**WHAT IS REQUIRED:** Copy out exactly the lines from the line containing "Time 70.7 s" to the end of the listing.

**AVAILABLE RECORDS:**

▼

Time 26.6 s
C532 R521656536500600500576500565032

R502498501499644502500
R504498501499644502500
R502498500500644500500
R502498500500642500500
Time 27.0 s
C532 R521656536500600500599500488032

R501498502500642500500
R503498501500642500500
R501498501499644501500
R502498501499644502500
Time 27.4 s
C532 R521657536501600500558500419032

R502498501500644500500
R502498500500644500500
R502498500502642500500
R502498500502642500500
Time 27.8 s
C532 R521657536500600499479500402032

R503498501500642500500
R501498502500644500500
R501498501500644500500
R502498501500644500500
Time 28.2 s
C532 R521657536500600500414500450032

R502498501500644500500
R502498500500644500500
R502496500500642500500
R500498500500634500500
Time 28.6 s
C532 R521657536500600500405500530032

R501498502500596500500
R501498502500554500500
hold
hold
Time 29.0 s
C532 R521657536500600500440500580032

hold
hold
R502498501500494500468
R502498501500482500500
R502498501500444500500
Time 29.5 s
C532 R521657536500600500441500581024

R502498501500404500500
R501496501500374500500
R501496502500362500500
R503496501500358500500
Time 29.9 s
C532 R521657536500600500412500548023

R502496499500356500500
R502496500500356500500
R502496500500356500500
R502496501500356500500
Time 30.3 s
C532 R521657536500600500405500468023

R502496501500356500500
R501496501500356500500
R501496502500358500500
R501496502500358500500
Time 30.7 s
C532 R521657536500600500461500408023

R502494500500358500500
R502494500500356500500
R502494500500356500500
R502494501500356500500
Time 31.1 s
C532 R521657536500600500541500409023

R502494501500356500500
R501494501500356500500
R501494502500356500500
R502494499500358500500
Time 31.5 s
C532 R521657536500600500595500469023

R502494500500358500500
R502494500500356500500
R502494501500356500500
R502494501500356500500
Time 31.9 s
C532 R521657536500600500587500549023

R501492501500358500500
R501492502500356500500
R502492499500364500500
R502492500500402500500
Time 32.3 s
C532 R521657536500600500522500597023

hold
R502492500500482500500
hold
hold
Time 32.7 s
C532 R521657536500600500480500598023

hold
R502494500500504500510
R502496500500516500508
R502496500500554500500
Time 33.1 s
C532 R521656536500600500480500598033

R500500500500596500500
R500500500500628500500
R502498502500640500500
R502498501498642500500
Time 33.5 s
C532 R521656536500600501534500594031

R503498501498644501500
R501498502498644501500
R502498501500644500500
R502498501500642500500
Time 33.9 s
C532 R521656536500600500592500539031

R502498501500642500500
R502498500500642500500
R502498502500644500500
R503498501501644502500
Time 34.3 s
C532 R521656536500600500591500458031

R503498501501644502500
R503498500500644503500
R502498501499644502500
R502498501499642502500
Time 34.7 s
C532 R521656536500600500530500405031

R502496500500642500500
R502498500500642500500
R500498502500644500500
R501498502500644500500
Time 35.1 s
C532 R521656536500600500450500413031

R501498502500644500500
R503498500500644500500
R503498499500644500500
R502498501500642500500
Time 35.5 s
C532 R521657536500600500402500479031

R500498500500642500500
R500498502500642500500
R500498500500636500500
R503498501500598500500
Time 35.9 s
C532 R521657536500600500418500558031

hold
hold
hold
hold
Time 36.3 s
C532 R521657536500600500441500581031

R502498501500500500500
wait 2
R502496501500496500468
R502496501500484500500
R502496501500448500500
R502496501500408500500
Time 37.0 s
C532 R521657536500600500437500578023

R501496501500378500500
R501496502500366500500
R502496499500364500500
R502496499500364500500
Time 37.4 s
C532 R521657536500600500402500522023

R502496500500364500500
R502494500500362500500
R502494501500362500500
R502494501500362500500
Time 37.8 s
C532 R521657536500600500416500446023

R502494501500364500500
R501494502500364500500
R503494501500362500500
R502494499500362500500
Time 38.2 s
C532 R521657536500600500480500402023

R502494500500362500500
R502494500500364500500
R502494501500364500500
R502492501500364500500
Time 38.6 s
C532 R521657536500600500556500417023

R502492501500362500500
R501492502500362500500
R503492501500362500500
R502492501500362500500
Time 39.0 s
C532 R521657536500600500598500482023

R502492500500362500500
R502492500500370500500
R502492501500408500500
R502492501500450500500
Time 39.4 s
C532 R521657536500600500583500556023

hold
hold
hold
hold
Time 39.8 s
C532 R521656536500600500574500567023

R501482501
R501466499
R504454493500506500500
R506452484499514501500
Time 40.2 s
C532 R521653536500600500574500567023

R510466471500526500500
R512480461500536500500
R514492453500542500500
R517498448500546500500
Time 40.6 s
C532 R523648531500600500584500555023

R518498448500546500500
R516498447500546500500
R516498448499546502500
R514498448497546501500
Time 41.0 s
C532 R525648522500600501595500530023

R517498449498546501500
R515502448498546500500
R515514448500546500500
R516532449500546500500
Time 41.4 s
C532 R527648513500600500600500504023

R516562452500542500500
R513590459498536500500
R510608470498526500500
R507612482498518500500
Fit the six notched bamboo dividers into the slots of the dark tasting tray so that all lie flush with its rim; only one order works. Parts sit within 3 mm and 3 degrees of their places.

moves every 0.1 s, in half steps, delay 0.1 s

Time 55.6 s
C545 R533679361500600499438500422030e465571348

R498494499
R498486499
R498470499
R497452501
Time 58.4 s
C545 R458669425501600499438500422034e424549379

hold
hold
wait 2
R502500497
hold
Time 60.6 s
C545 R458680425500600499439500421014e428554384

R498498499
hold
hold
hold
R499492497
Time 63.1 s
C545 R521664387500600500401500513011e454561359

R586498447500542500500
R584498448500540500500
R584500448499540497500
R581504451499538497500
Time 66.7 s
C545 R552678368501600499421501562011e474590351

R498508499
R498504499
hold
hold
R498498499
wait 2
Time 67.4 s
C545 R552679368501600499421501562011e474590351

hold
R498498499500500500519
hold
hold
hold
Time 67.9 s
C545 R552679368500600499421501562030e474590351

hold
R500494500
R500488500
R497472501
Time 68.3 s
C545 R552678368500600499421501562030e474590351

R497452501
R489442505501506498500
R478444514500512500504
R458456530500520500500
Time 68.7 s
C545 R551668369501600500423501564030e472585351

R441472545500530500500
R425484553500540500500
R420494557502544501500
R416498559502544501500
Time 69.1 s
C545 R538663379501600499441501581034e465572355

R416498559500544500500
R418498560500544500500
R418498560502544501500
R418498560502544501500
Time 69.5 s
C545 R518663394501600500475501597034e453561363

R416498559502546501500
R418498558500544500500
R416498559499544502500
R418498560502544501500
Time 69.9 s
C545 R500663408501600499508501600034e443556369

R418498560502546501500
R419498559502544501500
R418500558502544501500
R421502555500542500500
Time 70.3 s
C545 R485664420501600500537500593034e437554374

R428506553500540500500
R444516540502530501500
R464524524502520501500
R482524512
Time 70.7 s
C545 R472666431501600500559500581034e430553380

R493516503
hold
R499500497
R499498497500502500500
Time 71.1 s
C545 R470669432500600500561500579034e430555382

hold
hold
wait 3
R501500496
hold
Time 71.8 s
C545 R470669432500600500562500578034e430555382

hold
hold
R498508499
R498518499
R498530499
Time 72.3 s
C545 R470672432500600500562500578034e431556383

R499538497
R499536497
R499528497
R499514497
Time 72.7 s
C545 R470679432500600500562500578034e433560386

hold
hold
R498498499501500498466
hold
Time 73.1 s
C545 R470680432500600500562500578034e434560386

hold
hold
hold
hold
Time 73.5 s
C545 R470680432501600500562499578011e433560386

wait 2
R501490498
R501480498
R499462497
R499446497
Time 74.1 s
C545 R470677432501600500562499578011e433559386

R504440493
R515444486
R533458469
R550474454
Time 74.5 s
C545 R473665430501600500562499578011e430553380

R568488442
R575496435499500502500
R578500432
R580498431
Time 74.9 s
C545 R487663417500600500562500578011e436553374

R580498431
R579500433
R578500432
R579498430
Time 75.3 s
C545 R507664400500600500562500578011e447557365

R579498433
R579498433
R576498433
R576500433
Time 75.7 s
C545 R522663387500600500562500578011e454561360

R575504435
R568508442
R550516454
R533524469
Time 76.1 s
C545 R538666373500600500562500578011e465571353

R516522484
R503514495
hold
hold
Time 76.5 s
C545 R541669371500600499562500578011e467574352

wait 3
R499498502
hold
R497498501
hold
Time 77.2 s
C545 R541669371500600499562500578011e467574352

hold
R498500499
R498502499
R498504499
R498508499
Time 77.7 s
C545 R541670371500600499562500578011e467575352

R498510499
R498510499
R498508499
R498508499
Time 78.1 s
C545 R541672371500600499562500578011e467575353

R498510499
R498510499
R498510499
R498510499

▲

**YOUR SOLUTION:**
Time 70.7 s
C545 R472666431501600500559500581034e430553380

R493516503
hold
R499500497
R499498497500502500500
Time 71.1 s
C545 R470669432500600500561500579034e430555382

hold
hold
wait 3
R501500496
hold
Time 71.8 s
C545 R470669432500600500562500578034e430555382

hold
hold
R498508499
R498518499
R498530499
Time 72.3 s
C545 R470672432500600500562500578034e431556383

R499538497
R499536497
R499528497
R499514497
Time 72.7 s
C545 R470679432500600500562500578034e433560386

hold
hold
R498498499501500498466
hold
Time 73.1 s
C545 R470680432500600500562500578034e434560386

hold
hold
hold
hold
Time 73.5 s
C545 R470680432501600500562499578011e433560386

wait 2
R501490498
R501480498
R499462497
R499446497
Time 74.1 s
C545 R470677432501600500562499578011e433559386

R504440493
R515444486
R533458469
R550474454
Time 74.5 s
C545 R473665430501600500562499578011e430553380

R568488442
R575496435499500502500
R578500432
R580498431
Time 74.9 s
C545 R487663417500600500562500578011e436553374

R580498431
R579500433
R578500432
R579498430
Time 75.3 s
C545 R507664400500600500562500578011e447557365

R579498433
R579498433
R576498433
R576500433
Time 75.7 s
C545 R522663387500600500562500578011e454561360

R575504435
R568508442
R550516454
R533524469
Time 76.1 s
C545 R538666373500600500562500578011e465571353

R516522484
R503514495
hold
hold
Time 76.5 s
C545 R541669371500600499562500578011e467574352

wait 3
R499498502
hold
R497498501
hold
Time 77.2 s
C545 R541669371500600499562500578011e467574352

hold
R498500499
R498502499
R498504499
R498508499
Time 77.7 s
C545 R541670371500600499562500578011e467575352

R498510499
R498510499
R498508499
R498508499
Time 78.1 s
C545 R541672371500600499562500578011e467575353

R498510499
R498510499
R498510499
R498510499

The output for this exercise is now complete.